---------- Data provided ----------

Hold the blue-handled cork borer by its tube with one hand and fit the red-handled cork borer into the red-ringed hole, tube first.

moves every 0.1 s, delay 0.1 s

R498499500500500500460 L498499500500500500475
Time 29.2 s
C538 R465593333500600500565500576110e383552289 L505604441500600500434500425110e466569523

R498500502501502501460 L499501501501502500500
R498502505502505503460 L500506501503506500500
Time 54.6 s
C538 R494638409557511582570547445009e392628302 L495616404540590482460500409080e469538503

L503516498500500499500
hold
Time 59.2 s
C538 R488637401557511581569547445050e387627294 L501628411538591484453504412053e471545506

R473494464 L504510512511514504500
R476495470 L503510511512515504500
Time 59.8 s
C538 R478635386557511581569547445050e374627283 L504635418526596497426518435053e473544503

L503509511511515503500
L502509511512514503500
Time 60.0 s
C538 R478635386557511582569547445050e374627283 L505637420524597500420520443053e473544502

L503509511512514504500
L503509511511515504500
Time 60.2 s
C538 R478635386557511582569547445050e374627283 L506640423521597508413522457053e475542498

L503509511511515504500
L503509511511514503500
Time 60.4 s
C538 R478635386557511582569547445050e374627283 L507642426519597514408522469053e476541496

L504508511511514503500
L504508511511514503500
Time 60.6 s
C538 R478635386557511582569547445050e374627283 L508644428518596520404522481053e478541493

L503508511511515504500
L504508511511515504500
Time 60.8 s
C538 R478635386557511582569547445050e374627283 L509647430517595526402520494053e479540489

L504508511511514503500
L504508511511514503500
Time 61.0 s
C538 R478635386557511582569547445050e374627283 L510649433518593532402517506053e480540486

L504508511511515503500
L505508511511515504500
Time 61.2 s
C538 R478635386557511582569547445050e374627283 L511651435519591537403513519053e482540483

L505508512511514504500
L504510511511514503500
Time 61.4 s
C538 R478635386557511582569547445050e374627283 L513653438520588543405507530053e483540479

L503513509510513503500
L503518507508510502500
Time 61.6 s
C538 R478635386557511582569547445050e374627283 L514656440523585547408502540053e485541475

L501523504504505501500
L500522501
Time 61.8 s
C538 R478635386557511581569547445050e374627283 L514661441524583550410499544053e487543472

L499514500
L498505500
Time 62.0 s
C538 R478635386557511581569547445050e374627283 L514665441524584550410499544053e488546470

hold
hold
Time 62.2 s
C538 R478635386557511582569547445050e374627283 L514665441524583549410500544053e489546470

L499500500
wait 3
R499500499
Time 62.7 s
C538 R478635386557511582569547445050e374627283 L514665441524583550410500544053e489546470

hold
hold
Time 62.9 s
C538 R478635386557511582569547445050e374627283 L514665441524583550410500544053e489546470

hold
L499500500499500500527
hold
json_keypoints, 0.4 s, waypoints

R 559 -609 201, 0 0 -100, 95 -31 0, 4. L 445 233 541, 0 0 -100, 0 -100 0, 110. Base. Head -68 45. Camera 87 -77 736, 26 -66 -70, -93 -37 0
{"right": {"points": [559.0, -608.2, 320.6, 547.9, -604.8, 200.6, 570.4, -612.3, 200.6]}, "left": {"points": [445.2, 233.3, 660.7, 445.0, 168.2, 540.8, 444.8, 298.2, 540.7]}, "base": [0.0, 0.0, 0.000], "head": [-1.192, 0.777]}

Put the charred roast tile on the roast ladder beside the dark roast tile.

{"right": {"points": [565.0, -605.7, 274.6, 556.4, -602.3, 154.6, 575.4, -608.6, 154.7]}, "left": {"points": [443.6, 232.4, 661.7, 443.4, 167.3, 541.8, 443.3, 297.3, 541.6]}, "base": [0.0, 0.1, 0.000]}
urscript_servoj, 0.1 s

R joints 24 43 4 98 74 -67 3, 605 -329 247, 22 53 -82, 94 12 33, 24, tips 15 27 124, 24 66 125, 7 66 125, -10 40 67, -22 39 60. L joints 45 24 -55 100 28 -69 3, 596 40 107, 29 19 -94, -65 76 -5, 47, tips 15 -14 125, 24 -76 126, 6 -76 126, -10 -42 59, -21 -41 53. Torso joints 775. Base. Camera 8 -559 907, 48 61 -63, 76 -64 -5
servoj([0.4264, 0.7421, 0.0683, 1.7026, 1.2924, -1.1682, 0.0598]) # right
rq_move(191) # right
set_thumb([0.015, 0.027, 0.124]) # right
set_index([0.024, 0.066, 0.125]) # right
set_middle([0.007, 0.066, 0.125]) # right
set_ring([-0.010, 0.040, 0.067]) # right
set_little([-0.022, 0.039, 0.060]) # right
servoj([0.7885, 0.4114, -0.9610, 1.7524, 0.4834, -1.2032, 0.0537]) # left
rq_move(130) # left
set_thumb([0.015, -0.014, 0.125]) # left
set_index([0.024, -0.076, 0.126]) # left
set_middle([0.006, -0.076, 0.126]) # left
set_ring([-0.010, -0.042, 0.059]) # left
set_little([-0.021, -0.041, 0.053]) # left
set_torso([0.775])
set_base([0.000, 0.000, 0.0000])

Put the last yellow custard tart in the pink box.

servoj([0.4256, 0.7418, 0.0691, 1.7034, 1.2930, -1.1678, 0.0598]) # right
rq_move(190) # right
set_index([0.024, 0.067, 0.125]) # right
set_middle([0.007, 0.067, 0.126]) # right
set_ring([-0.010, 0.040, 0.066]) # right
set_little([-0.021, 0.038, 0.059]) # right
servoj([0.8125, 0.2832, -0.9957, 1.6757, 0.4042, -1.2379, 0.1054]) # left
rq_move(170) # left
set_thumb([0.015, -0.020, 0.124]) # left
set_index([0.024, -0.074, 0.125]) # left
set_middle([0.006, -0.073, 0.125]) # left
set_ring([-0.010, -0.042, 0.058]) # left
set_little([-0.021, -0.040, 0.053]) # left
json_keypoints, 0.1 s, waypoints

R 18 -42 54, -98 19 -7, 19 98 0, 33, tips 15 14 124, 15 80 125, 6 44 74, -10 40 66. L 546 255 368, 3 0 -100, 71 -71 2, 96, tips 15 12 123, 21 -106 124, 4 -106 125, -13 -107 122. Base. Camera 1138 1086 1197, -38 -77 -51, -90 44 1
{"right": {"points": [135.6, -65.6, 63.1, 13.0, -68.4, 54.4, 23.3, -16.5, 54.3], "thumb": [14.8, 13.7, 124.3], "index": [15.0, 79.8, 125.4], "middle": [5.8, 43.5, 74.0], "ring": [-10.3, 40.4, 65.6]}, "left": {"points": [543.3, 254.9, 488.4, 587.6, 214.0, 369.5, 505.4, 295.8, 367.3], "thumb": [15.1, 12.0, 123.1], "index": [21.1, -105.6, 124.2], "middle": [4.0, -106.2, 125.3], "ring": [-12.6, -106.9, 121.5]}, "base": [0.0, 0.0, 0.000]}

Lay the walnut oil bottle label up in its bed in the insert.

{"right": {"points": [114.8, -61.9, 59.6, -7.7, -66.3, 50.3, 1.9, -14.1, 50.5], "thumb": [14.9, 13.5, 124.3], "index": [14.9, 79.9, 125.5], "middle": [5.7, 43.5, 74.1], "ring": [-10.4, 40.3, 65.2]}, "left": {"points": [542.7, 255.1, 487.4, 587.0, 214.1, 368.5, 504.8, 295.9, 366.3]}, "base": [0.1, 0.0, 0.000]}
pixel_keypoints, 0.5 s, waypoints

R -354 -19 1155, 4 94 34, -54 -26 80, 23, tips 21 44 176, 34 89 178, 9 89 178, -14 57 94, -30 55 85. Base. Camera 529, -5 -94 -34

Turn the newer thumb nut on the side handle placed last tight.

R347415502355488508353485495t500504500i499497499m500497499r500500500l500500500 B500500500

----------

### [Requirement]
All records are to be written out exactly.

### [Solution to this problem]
Hold the blue-handled cork borer by its tube with one hand and fit the red-handled cork borer into the red-ringed hole, tube first.

moves every 0.1 s, delay 0.1 s

R498499500500500500460 L498499500500500500475
Time 29.2 s
C538 R465593333500600500565500576110e383552289 L505604441500600500434500425110e466569523

R498500502501502501460 L499501501501502500500
R498502505502505503460 L500506501503506500500
Time 54.6 s
C538 R494638409557511582570547445009e392628302 L495616404540590482460500409080e469538503

L503516498500500499500
hold
Time 59.2 s
C538 R488637401557511581569547445050e387627294 L501628411538591484453504412053e471545506

R473494464 L504510512511514504500
R476495470 L503510511512515504500
Time 59.8 s
C538 R478635386557511581569547445050e374627283 L504635418526596497426518435053e473544503

L503509511511515503500
L502509511512514503500
Time 60.0 s
C538 R478635386557511582569547445050e374627283 L505637420524597500420520443053e473544502

L503509511512514504500
L503509511511515504500
Time 60.2 s
C538 R478635386557511582569547445050e374627283 L506640423521597508413522457053e475542498

L503509511511515504500
L503509511511514503500
Time 60.4 s
C538 R478635386557511582569547445050e374627283 L507642426519597514408522469053e476541496

L504508511511514503500
L504508511511514503500
Time 60.6 s
C538 R478635386557511582569547445050e374627283 L508644428518596520404522481053e478541493

L503508511511515504500
L504508511511515504500
Time 60.8 s
C538 R478635386557511582569547445050e374627283 L509647430517595526402520494053e479540489

L504508511511514503500
L504508511511514503500
Time 61.0 s
C538 R478635386557511582569547445050e374627283 L510649433518593532402517506053e480540486

L504508511511515503500
L505508511511515504500
Time 61.2 s
C538 R478635386557511582569547445050e374627283 L511651435519591537403513519053e482540483

L505508512511514504500
L504510511511514503500
Time 61.4 s
C538 R478635386557511582569547445050e374627283 L513653438520588543405507530053e483540479

L503513509510513503500
L503518507508510502500
Time 61.6 s
C538 R478635386557511582569547445050e374627283 L514656440523585547408502540053e485541475

L501523504504505501500
L500522501
Time 61.8 s
C538 R478635386557511581569547445050e374627283 L514661441524583550410499544053e487543472

L499514500
L498505500
Time 62.0 s
C538 R478635386557511581569547445050e374627283 L514665441524584550410499544053e488546470

hold
hold
Time 62.2 s
C538 R478635386557511582569547445050e374627283 L514665441524583549410500544053e489546470

L499500500
wait 3
R499500499
Time 62.7 s
C538 R478635386557511582569547445050e374627283 L514665441524583550410500544053e489546470

hold
hold
Time 62.9 s
C538 R478635386557511582569547445050e374627283 L514665441524583550410500544053e489546470

hold
L499500500499500500527
hold
json_keypoints, 0.4 s, waypoints

R 559 -609 201, 0 0 -100, 95 -31 0, 4. L 445 233 541, 0 0 -100, 0 -100 0, 110. Base. Head -68 45. Camera 87 -77 736, 26 -66 -70, -93 -37 0
{"right": {"points": [559.0, -608.2, 320.6, 547.9, -604.8, 200.6, 570.4, -612.3, 200.6]}, "left": {"points": [445.2, 233.3, 660.7, 445.0, 168.2, 540.8, 444.8, 298.2, 540.7]}, "base": [0.0, 0.0, 0.000], "head": [-1.192, 0.777]}

Put the charred roast tile on the roast ladder beside the dark roast tile.

{"right": {"points": [565.0, -605.7, 274.6, 556.4, -602.3, 154.6, 575.4, -608.6, 154.7]}, "left": {"points": [443.6, 232.4, 661.7, 443.4, 167.3, 541.8, 443.3, 297.3, 541.6]}, "base": [0.0, 0.1, 0.000]}
urscript_servoj, 0.1 s

R joints 24 43 4 98 74 -67 3, 605 -329 247, 22 53 -82, 94 12 33, 24, tips 15 27 124, 24 66 125, 7 66 125, -10 40 67, -22 39 60. L joints 45 24 -55 100 28 -69 3, 596 40 107, 29 19 -94, -65 76 -5, 47, tips 15 -14 125, 24 -76 126, 6 -76 126, -10 -42 59, -21 -41 53. Torso joints 775. Base. Camera 8 -559 907, 48 61 -63, 76 -64 -5
servoj([0.4264, 0.7421, 0.0683, 1.7026, 1.2924, -1.1682, 0.0598]) # right
rq_move(191) # right
set_thumb([0.015, 0.027, 0.124]) # right
set_index([0.024, 0.066, 0.125]) # right
set_middle([0.007, 0.066, 0.125]) # right
set_ring([-0.010, 0.040, 0.067]) # right
set_little([-0.022, 0.039, 0.060]) # right
servoj([0.7885, 0.4114, -0.9610, 1.7524, 0.4834, -1.2032, 0.0537]) # left
rq_move(130) # left
set_thumb([0.015, -0.014, 0.125]) # left
set_index([0.024, -0.076, 0.126]) # left
set_middle([0.006, -0.076, 0.126]) # left
set_ring([-0.010, -0.042, 0.059]) # left
set_little([-0.021, -0.041, 0.053]) # left
set_torso([0.775])
set_base([0.000, 0.000, 0.0000])

Put the last yellow custard tart in the pink box.

servoj([0.4256, 0.7418, 0.0691, 1.7034, 1.2930, -1.1678, 0.0598]) # right
rq_move(190) # right
set_index([0.024, 0.067, 0.125]) # right
set_middle([0.007, 0.067, 0.126]) # right
set_ring([-0.010, 0.040, 0.066]) # right
set_little([-0.021, 0.038, 0.059]) # right
servoj([0.8125, 0.2832, -0.9957, 1.6757, 0.4042, -1.2379, 0.1054]) # left
rq_move(170) # left
set_thumb([0.015, -0.020, 0.124]) # left
set_index([0.024, -0.074, 0.125]) # left
set_middle([0.006, -0.073, 0.125]) # left
set_ring([-0.010, -0.042, 0.058]) # left
set_little([-0.021, -0.040, 0.053]) # left
json_keypoints, 0.1 s, waypoints

R 18 -42 54, -98 19 -7, 19 98 0, 33, tips 15 14 124, 15 80 125, 6 44 74, -10 40 66. L 546 255 368, 3 0 -100, 71 -71 2, 96, tips 15 12 123, 21 -106 124, 4 -106 125, -13 -107 122. Base. Camera 1138 1086 1197, -38 -77 -51, -90 44 1
{"right": {"points": [135.6, -65.6, 63.1, 13.0, -68.4, 54.4, 23.3, -16.5, 54.3], "thumb": [14.8, 13.7, 124.3], "index": [15.0, 79.8, 125.4], "middle": [5.8, 43.5, 74.0], "ring": [-10.3, 40.4, 65.6]}, "left": {"points": [543.3, 254.9, 488.4, 587.6, 214.0, 369.5, 505.4, 295.8, 367.3], "thumb": [15.1, 12.0, 123.1], "index": [21.1, -105.6, 124.2], "middle": [4.0, -106.2, 125.3], "ring": [-12.6, -106.9, 121.5]}, "base": [0.0, 0.0, 0.000]}

Lay the walnut oil bottle label up in its bed in the insert.

{"right": {"points": [114.8, -61.9, 59.6, -7.7, -66.3, 50.3, 1.9, -14.1, 50.5], "thumb": [14.9, 13.5, 124.3], "index": [14.9, 79.9, 125.5], "middle": [5.7, 43.5, 74.1], "ring": [-10.4, 40.3, 65.2]}, "left": {"points": [542.7, 255.1, 487.4, 587.0, 214.1, 368.5, 504.8, 295.9, 366.3]}, "base": [0.1, 0.0, 0.000]}
pixel_keypoints, 0.5 s, waypoints

R -354 -19 1155, 4 94 34, -54 -26 80, 23, tips 21 44 176, 34 89 178, 9 89 178, -14 57 94, -30 55 85. Base. Camera 529, -5 -94 -34

Turn the newer thumb nut on the side handle placed last tight.

R347415502355488508353485495t500504500i499497499m500497499r500500500l500500500 B500500500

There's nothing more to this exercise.